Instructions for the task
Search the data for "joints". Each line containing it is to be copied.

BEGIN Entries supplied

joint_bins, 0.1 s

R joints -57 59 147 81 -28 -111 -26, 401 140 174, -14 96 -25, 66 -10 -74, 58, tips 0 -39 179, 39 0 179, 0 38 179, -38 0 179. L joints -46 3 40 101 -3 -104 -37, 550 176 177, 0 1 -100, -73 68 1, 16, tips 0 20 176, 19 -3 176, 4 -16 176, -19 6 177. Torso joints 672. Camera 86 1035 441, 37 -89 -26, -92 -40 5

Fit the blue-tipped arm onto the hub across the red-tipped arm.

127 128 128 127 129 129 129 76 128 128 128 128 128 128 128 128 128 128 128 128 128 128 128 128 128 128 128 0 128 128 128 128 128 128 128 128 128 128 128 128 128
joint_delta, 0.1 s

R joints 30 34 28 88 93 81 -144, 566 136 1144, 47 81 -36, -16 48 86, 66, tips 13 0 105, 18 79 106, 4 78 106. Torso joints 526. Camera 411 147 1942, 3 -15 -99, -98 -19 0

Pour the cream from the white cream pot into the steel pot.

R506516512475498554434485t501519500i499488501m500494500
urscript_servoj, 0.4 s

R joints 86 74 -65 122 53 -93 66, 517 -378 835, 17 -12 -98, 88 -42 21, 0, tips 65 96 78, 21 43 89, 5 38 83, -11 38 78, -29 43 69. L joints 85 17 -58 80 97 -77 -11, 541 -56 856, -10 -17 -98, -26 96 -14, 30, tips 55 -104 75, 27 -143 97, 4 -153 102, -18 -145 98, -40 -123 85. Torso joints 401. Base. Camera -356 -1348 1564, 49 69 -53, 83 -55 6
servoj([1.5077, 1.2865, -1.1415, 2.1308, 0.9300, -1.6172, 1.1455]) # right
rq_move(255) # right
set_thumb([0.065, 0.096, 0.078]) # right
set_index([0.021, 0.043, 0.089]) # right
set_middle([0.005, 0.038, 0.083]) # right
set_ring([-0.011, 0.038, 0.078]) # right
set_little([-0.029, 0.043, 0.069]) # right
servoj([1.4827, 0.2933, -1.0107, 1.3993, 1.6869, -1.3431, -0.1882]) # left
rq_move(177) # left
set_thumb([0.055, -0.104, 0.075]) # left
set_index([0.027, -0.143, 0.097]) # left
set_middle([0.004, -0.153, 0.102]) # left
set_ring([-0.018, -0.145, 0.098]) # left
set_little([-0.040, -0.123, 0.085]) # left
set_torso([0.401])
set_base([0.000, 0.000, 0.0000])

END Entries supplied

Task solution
R joints -57 59 147 81 -28 -111 -26, 401 140 174, -14 96 -25, 66 -10 -74, 58, tips 0 -39 179, 39 0 179, 0 38 179, -38 0 179. L joints -46 3 40 101 -3 -104 -37, 550 176 177, 0 1 -100, -73 68 1, 16, tips 0 20 176, 19 -3 176, 4 -16 176, -19 6 177. Torso joints 672. Camera 86 1035 441, 37 -89 -26, -92 -40 5
R joints 30 34 28 88 93 81 -144, 566 136 1144, 47 81 -36, -16 48 86, 66, tips 13 0 105, 18 79 106, 4 78 106. Torso joints 526. Camera 411 147 1942, 3 -15 -99, -98 -19 0
R joints 86 74 -65 122 53 -93 66, 517 -378 835, 17 -12 -98, 88 -42 21, 0, tips 65 96 78, 21 43 89, 5 38 83, -11 38 78, -29 43 69. L joints 85 17 -58 80 97 -77 -11, 541 -56 856, -10 -17 -98, -26 96 -14, 30, tips 55 -104 75, 27 -143 97, 4 -153 102, -18 -145 98, -40 -123 85. Torso joints 401. Base. Camera -356 -1348 1564, 49 69 -53, 83 -55 6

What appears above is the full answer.